A friend of mine did campaign work a few years ago & has a number of well-connected colleagues who work in places like... the White House. When I mentioned that I'd never been, he quickly set up a tour with a friend who works in the Office of Presidential Personnel. I left crazy early for our 7:45 meeting time in case I happened to get lost along the way (& because I know better than to count on public transportation to be timely). As my bus made its way down 16th street toward 1600 Penn, I had a nerve-wracking realization that spurred me to send this frantic text message to a friend who visits the White House with some regularity:


As I waited for a response, I grew more & more nervous. I texted two other friends. And when the bus dropped me off two blocks outside the White House gate & I still hadn't heard back from any of them, I decided to take precautionary measures.

I sat down on a park bench in snowy Lafayette Park & stripped off my boots & both pairs of socks - the furry rainbow socks that looked like they were made of a skinned Muppet & the tall black knee socks underneath them. (For the record, I was wearing two pairs because A) it was cold, & B) my boots are too big.) I put the Muppet socks on first, then the black ones, ensuring that if I was asked to remove my shoes at White House, it at least wouldn't look like I was wearing half a Fraggle.

And then we went on a tour of the West Wing. And it was amazing, obviously, because it was the West Wing, & I wish I had a better word for it than "amazing" because that's the same word I use for, like, really delicious mac & cheese, or a refreshing midday nap. They only give tours at night, so it felt a lot like a cross between a museum & a movie set - pristine, all roped off, inaccessible, beautiful. I couldn't step foot in the Oval Office - because, you know, it's not a museum or a movie set but the president's actual office - but I did get to lean over the velvet rope far enough to say that I'd been inside.

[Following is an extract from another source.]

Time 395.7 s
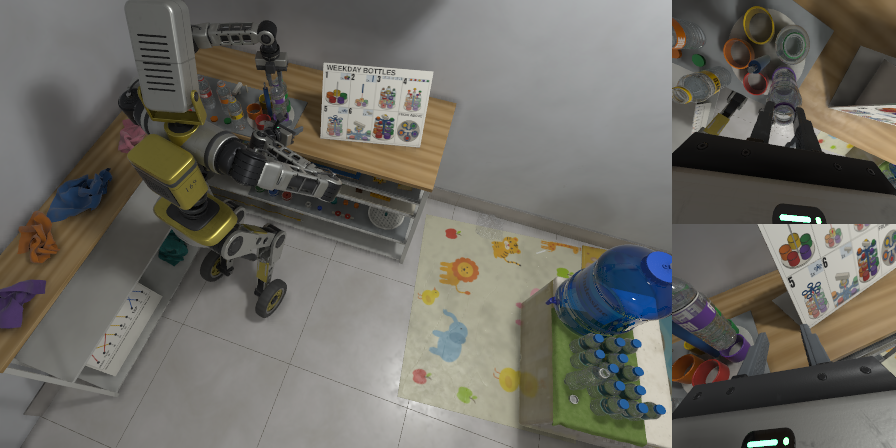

The West Wing has a strict no-photos policy, so I couldn't share my presidential adventure on Instagram (though I did snap a selfie in the bathroom outside the Oval Office that I'm too scared to post for fear of, like, being reprimanded by the Secret Service). I was able to take two photos: one with my friend outside the entrance to the West Wing, with the seal above the doorway, & one in the James Brady Press Briefing Room, where I was photobombed by an American flag that appears to be a very patriotic wizard hat.




Now if you'll excuse me, I think it's time I tried to get into The West Wing again. The TV show, that is. Because I've already been to the real one.